Prepayments:  The primary variable in establishing a life of loan estimate is the level and timing of prepayments. Prepayment rates equal the percentage of loans that prepay annually as a percentage of the beginning of period balance, net of scheduled principal payments.  A number of factors can affect estimated prepayment rates, including the level of consolidation activity and default rates. Should any of these factors change, management may revise its assumptions, which in turn would impact the projected future cash flow. The Company’s cash flow forecast above assumes prepayment rates that are generally consistent with those utilized in the Company’s recent asset-backed securities transactions. If management used a prepayment rate assumption two times greater than what was used to forecast the cash flow, the cash flow forecast would be reduced by approximately $330 million to $390 million.

Interest rates:  The Company funds the majority of its student loans with three-month LIBOR (“LIBOR”) indexed floating rate securities.  Meanwhile, the interest earned on the Company’s student loan assets are indexed primarily to a commercial paper rate (“CP”).  The different interest rate characteristics of the Company’s loan assets and liabilities funding these assets result in basis risk.  The Company’s cash flow forecast assumes LIBOR will exceed CP by 12 basis points for the life of the portfolio, which approximates the historical relationship between these indices.  If the forecast is computed assuming a spread of 24 basis points between CP and LIBOR for the life of the portfolio, the cash flow forecast would be reduced by approximately $80 million to $120 million.

The Company uses the current forward interest rate yield curve to forecast cash flows.  A change in the forward interest rate curve would impact the future cash flows generated from the portfolio.  An increase in future interest rates will reduce the amount of fixed rate floor income the Company is currently receiving.  The Company attempts to mitigate the impact of a rise in short-term rates by hedging interest rate risks.
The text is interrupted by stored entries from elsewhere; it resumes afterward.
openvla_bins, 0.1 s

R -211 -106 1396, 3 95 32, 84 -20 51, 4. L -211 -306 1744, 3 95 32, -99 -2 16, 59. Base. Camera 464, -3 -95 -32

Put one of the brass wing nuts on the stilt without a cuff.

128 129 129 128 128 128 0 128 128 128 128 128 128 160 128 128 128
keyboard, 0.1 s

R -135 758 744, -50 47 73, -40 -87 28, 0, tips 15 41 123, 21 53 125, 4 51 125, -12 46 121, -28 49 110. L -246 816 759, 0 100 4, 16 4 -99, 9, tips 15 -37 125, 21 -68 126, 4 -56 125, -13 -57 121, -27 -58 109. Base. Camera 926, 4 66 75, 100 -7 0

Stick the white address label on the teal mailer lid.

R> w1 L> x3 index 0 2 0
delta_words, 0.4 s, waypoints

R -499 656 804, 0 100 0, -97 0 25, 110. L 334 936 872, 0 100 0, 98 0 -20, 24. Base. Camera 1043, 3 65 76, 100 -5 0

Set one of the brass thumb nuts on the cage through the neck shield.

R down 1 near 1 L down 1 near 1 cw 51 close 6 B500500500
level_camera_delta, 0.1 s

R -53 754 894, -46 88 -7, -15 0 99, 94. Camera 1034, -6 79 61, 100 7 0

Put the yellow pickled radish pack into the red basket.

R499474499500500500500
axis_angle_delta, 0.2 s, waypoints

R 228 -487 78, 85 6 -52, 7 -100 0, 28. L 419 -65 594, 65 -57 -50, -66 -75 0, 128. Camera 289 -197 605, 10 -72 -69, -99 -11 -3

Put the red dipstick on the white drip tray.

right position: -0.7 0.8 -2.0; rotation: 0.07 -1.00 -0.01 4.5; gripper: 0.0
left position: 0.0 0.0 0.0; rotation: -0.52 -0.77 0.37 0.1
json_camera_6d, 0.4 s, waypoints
As of June 30, 2011, the net fair value of the Company’s interest rate derivatives used to hedge loans earning fixed rate floor income was a liability of $19.9 million.

Use Liquidity to Capitalize on Market Opportunities

The Company has used and will continue to use its improved liquidity position to capitalize on market opportunities, including FFELP student loan acquisitions; strategic acquisitions and investments in its core business areas of loan financing, loan servicing, payment processing, and enrollment services (education planning); and capital management initiatives, including debt repurchases, stock repurchases, and dividend distributions.

During 2011, the Company has used its improved liquidity to accomplish the following items:

 
·
FFELP Student Loan Acquisitions
 
-
Purchased $0.7 billion of FFELP student loans through June 30, 2011
 
-
Purchased the residual interest in $1.9 billion of FFELP student loans on July 8, 2011

 
·
Acquisitions and Investments in Core Business Areas
 
-
Purchased contracts with more than 370 K-12 schools to provide tuition payment plan services

 
10

 

 
·
Capital Management
 
-
Raised the quarterly dividend paid on the Company’s common stock to $0.10 per share
 
-
Repurchased $63.2 million notional amount of debt recognizing a gain of $7.0 million

Non-GAAP Performance Measures

In accordance with the rules and regulations of the Securities and Exchange Commission (“SEC”), the Company prepares financial statements in accordance with generally accepted accounting principles (“GAAP”).  In addition to evaluating the Company’s GAAP-based financial information, management also evaluates the Company on a non-GAAP performance measure referred to as “base net income”.  While “base net income” is not a substitute for reported results under GAAP, the Company provides “base net income” as additional information regarding its financial results.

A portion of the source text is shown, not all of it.